Raffi Balian, coordinator of the COUNTERFit Program and a long-time harm reduction worker with crack users, says they are transient, often in and out of hospitals, and that if one of them contracted SARS, public health would be in serious trouble.

But this issue has many layers. Funding a program like the safer crack kit could land Toronto public health in some legal hot water.

Detective Court Booth, a drug enforcement officer, says programs that distribute safer crack kits are clear violations of section 462 of the Criminal Code, which says it’s an offence to offer anyone an “instrument for illicit drug use.”

The city’s needle exchange program managed to dodge the same obstacle in the late 1980s by defining syringes as “devices” that when used for “treatment, mitigation or prevention of a disease” technically become perfectly legal to distribute.

But why, then, has the safer crack pipe program been largely overlooked by Toronto police for the past three years?

“When the initiative commenced, the form that (the pipes) were in appeared to be in contravention of the criminal code,” Booth says. “You couldn’t distribute the pipes in the original format. Now I’ve heard there’s some assembly required.
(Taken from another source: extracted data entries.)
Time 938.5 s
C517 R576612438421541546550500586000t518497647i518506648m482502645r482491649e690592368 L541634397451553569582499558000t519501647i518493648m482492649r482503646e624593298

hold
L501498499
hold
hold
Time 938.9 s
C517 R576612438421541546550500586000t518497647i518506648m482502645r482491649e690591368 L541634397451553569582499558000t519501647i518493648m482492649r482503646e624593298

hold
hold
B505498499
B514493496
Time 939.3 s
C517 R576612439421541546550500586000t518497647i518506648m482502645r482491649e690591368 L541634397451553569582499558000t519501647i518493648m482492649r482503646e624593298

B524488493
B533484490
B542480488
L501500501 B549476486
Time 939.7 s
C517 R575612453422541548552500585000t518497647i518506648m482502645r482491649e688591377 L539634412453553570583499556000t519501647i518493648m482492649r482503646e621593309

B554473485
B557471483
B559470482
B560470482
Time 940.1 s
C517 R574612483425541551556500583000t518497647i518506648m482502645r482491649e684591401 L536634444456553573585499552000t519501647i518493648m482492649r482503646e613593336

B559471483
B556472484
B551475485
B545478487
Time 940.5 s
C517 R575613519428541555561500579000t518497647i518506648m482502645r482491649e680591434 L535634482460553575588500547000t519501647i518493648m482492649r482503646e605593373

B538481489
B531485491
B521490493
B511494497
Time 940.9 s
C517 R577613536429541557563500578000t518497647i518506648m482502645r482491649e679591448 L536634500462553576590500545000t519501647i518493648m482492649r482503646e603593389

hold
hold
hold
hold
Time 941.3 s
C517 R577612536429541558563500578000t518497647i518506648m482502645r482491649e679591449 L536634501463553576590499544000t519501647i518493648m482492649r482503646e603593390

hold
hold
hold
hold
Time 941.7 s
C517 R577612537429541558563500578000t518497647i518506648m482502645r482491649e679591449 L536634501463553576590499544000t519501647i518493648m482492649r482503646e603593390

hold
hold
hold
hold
“We don’t want to frustrate people and keep them from thinking of new ideas,” Booth continues. “But we’re the police. We’re accountable for public safety and making sure laws are enforced.”

SCUC goes through about 2,000 glass pipes a month at 25 cents (from private funding) per kit, and Steer estimates they could give out up to five times as many per day. That’s easy to believe on the day I drop by Street Health at Dundas and Jarvis, one of 11 agencies now distributing the kits in the city. The cramped reception area is abuzz with activity.

But despite the city’s stated commitment to harm reduction, Liz Jansen, regional director of Toronto public health, says: “The studies are very complicated. People have a lot of other behaviours. They may be injecting drugs, using dirty needles or having unsafe sex. What we don’t know is whether crack pipes are major vessels of disease.”

Janzen’s position seems to be at odds with board of health chair and city councillor Joe Mihevc.

“Whether you’re a prostitute selling to get crack, we have an obligation to take care of each other. We all know people who’ve been there and come back, and it’s always been a nurturing community that’s brought them along,” say Mihevc.

Lorraine Barnaby, a harm-reduction educator at the Queen West Community Health Centre and a member of SCUC, says that without the kit, they would never have known about the extent of the problem. “The kit brought users to us. It was then that we realized we had thousands and thousands of drug users that we had no contact with.”